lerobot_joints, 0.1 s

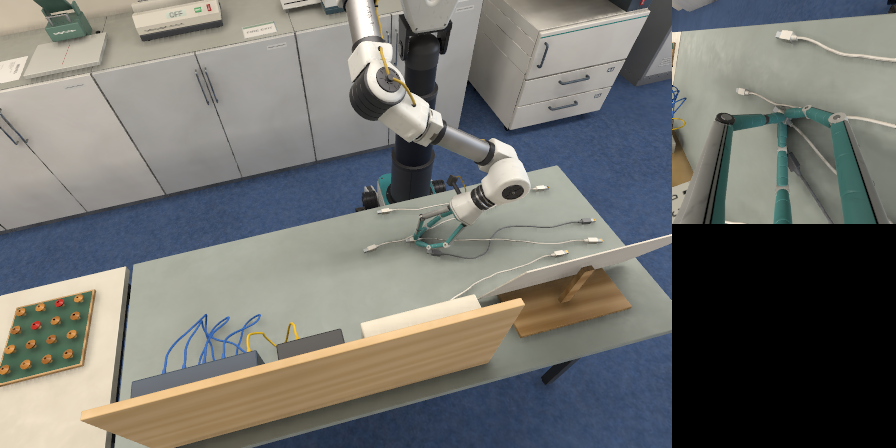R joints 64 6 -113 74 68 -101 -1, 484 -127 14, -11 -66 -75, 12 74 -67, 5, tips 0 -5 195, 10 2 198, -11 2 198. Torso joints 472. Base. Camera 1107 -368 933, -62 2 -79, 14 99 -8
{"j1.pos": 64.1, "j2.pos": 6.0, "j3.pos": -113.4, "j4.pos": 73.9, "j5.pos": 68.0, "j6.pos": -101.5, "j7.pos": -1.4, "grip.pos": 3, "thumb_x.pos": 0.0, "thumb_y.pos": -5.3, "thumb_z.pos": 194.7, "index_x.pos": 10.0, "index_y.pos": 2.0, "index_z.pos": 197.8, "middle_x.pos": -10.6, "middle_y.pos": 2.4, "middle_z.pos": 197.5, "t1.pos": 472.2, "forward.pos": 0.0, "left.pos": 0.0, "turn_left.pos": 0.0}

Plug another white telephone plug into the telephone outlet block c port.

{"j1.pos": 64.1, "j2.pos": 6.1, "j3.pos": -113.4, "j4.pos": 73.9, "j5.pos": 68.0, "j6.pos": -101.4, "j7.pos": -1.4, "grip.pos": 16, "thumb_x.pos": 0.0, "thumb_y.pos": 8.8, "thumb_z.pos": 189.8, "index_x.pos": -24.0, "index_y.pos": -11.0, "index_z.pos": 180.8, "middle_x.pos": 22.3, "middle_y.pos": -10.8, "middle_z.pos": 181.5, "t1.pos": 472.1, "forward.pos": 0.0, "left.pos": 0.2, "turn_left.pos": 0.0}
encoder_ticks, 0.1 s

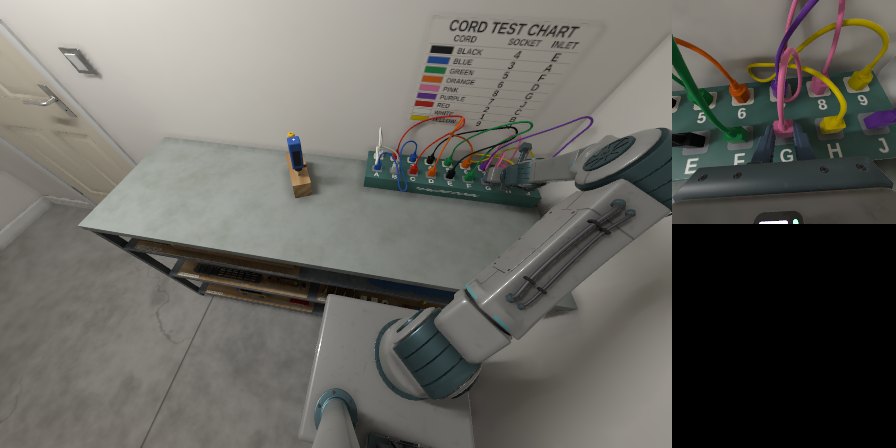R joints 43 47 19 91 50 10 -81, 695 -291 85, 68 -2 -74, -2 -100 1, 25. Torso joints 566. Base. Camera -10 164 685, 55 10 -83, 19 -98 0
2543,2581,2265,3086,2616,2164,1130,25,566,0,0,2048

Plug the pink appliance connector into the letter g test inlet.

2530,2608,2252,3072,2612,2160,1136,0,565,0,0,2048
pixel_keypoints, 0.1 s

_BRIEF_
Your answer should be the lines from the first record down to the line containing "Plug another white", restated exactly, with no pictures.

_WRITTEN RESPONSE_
lerobot_joints, 0.1 s

R joints 64 6 -113 74 68 -101 -1, 484 -127 14, -11 -66 -75, 12 74 -67, 5, tips 0 -5 195, 10 2 198, -11 2 198. Torso joints 472. Base. Camera 1107 -368 933, -62 2 -79, 14 99 -8
{"j1.pos": 64.1, "j2.pos": 6.0, "j3.pos": -113.4, "j4.pos": 73.9, "j5.pos": 68.0, "j6.pos": -101.5, "j7.pos": -1.4, "grip.pos": 3, "thumb_x.pos": 0.0, "thumb_y.pos": -5.3, "thumb_z.pos": 194.7, "index_x.pos": 10.0, "index_y.pos": 2.0, "index_z.pos": 197.8, "middle_x.pos": -10.6, "middle_y.pos": 2.4, "middle_z.pos": 197.5, "t1.pos": 472.2, "forward.pos": 0.0, "left.pos": 0.0, "turn_left.pos": 0.0}

Plug another white telephone plug into the telephone outlet block c port.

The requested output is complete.